Initially, having established a relationship with nature on a personal level by exploring and playfully interacting with the leaves, the science representing my question occurred as a result of an organic inquiry. In the beginning of the course my teaching orientation was characterized by activity-driven and guided inquiry approaches. This testifies to my belief that if the question was posed by the teacher and the students had to discover why leaves change colour, without prior interaction with the concepts being addressed, then the project would be compulsory, and thus less authentic and meaningful. This project, was a reconfirmation of my initial suspicion, that students effectively learn when encouraged to develop their own questions and examine them through various activities accommodating different learning styles and involving various perspectives. As a future teacher, I have undoubtedly come to believe in the necessity of a student-based inquiry, engaging in real-world experience and motivated by the students own interests.

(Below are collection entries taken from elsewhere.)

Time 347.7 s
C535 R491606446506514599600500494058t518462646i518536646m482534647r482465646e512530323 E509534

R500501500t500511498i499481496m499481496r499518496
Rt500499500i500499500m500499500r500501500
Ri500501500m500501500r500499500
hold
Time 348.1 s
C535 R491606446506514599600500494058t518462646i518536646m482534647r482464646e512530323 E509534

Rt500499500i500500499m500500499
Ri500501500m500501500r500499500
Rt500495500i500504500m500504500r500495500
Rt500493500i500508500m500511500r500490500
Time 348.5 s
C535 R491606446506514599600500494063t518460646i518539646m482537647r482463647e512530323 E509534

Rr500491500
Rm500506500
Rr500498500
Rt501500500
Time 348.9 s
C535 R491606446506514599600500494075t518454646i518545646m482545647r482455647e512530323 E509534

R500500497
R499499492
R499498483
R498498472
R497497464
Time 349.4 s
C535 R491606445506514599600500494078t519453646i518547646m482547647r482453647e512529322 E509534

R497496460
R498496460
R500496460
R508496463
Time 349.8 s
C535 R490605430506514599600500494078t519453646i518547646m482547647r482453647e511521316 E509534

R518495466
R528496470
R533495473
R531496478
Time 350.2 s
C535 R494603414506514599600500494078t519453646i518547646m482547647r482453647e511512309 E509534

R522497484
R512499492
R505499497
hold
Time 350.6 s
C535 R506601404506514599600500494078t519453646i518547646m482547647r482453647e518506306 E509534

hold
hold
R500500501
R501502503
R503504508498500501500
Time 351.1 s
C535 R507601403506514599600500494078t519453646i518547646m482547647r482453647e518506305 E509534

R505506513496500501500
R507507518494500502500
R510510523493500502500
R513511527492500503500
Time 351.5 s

The role of wonder is important in any activity and could be defined as a primal drive, leading us humans to learn and grow. Rather, than being forced upon a student, wonder is a sparked and nurtured by time and experience. This natural inclination of children to be curious, is seen as an opportunity for educators to activate teaching. Although learning requires curiosity, the way the initial act of wonder may be addressed by the teacher truly determines the success of students learning. Schools so often focus on the outcome by highlighting the student’s ability to respond correctly to questions already determined for them. This approach promotes the answer as being more important than the question. McComas(2004)argues that there is no single way in which science and its methods can answer all questions.(p. 27), which highlights the importance of wonder not as a question or problem explicitly meant to be answered or solved, but rather functioning as the motivator of an ongoing process of discovery and further questioning. I believe the act of wonder is a propeller of human thought, achievement, and ultimately existence, therefore it should be encouraged throughout the students’ life and academic years.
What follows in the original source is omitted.